To add zing to your usual trail mix, combine wasabi peas with salt-free roasted walnuts, pumpkin seeds and dried cranberries. The combination will satisfy every craving, from sweet to spicy and crunchy to chewy, while also providing protein, healthy fats, fiber and other nutrients.
For a healthy snack or even a light meal, chop up a green lettuce salad -- including nutrient-rich vegetables such as tomatoes, carrots, fresh broccoli and leafy greens -- but replace your salad croutons with wasabi peas. Typical croutons often provide only refined flour, sodium and empty calories, while wasabi peas add spicy flavor and a similar crunch -- but lower-calorie nutrition in the form of protein and fiber.
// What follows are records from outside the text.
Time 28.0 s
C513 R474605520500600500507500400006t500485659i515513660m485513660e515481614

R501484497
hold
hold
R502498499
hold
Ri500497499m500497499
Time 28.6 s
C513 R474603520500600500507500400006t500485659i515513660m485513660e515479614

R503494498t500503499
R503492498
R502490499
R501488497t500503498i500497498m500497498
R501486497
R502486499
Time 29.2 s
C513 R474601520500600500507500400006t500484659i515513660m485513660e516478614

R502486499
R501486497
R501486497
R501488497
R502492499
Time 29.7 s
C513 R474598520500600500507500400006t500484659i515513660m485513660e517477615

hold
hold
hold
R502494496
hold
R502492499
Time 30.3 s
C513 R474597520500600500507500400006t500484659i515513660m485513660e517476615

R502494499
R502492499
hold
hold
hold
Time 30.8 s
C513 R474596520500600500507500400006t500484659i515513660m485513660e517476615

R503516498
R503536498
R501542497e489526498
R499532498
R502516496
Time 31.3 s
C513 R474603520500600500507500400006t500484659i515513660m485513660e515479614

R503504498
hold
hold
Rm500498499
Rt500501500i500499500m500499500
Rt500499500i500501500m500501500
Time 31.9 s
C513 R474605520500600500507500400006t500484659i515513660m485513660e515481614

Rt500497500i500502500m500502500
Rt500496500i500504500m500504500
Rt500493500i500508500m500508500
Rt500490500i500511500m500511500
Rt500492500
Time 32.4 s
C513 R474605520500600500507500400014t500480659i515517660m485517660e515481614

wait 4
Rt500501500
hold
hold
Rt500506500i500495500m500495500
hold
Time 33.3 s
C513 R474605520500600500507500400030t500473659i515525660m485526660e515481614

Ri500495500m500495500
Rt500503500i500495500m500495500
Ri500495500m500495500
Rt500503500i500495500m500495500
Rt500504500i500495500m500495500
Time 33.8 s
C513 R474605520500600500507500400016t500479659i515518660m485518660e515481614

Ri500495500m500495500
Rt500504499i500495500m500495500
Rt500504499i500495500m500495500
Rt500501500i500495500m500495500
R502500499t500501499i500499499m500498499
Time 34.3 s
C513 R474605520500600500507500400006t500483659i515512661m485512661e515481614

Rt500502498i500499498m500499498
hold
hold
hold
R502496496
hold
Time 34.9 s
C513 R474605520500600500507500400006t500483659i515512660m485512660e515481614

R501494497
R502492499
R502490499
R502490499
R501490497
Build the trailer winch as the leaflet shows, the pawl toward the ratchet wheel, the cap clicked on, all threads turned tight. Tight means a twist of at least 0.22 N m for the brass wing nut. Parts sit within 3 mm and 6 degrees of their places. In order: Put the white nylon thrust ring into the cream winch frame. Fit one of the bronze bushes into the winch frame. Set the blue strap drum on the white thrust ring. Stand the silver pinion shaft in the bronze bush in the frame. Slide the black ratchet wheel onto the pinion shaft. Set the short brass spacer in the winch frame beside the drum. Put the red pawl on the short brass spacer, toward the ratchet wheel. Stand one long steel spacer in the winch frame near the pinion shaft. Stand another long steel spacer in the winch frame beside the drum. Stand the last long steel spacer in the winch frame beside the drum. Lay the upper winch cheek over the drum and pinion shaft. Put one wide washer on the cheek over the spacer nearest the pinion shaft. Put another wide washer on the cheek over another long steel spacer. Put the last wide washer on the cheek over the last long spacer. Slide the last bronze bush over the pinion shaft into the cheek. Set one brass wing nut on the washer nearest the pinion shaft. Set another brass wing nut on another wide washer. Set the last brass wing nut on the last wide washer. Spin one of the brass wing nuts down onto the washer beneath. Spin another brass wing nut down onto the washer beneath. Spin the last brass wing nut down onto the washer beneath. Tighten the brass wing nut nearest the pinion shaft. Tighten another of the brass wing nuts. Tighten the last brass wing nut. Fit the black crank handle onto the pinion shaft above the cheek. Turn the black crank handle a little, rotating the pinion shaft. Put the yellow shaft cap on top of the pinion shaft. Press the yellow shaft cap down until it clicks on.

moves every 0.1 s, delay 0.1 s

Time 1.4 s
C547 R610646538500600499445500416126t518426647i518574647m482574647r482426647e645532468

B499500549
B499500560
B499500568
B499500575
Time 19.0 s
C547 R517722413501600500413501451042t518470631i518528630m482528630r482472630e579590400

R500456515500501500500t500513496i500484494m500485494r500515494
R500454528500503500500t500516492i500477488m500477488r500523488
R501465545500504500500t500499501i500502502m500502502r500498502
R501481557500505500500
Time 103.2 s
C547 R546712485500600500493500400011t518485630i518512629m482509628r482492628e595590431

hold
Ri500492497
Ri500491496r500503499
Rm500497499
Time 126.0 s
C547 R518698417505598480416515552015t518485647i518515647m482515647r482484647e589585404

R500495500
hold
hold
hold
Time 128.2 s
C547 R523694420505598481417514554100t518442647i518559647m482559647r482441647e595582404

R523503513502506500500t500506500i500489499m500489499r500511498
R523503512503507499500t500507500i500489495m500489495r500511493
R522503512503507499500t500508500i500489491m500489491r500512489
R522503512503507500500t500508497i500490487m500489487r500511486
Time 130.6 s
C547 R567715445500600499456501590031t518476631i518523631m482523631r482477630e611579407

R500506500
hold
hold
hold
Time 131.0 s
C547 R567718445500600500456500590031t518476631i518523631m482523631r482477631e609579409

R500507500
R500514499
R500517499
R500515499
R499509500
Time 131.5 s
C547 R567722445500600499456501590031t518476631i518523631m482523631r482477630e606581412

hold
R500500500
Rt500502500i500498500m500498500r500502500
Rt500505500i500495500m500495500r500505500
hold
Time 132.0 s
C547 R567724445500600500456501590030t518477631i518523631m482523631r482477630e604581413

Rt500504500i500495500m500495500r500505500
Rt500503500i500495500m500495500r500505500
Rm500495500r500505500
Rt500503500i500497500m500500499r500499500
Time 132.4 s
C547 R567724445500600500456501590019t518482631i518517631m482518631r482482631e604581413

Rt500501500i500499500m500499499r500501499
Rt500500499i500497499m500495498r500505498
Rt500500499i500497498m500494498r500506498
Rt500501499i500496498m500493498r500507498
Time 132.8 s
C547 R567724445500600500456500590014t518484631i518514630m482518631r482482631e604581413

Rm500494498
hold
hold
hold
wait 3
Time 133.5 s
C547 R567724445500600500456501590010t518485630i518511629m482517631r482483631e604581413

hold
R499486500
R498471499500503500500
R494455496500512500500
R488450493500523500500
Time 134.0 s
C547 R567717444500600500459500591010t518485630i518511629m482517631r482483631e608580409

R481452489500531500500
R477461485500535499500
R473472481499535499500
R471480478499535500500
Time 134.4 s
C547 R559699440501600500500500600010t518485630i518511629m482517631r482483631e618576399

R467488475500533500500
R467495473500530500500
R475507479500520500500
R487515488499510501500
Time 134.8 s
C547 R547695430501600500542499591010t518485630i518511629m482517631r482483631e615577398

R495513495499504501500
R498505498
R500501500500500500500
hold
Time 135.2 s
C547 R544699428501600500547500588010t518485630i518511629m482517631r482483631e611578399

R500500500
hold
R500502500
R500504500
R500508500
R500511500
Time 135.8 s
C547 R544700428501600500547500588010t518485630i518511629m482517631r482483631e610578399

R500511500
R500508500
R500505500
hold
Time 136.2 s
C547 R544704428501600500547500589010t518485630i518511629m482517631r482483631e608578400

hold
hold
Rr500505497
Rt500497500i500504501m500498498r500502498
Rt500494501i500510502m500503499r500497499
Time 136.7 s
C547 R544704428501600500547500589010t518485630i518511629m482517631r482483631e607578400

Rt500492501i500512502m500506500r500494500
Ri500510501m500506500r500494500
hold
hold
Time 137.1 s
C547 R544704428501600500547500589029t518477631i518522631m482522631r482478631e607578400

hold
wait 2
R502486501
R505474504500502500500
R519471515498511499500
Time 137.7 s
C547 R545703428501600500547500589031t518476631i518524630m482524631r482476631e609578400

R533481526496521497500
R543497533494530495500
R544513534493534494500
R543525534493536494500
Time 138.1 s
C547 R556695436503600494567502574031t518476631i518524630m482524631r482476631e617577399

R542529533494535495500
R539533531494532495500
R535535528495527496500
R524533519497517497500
As a healthy mid-afternoon snack, especially on a cold day, a cup of soup can provide a wealth of nutrition and even add to your daily fluid intake. Choose mixed vegetable, chicken noodle or lycopene-rich tomato soup. If your soup comes from a can, choose a low-sodium, low-fat variety. For a topper, however, skip the refined flour of saltine crackers and instead toss a handful of wasabi peas into your steaming cup.
Ants on Logs
Although the traditional childhood snack of ants on a log involves celery, peanut butter and raisins, try a spicier, grown-up version. Spread a light coating of low-fat cream cheese along the inside of a celery stick and line with a trail of wasabi pea "ants." Add sesame or sunflower seeds to the wasabi peas for taste and texture variety, as well as a boost of omega-3 or vitamin E. If you are feeling particularly adventurous, skip the cream cheese and lightly spread natural peanut butter along the celery stick and dot with wasabi peas.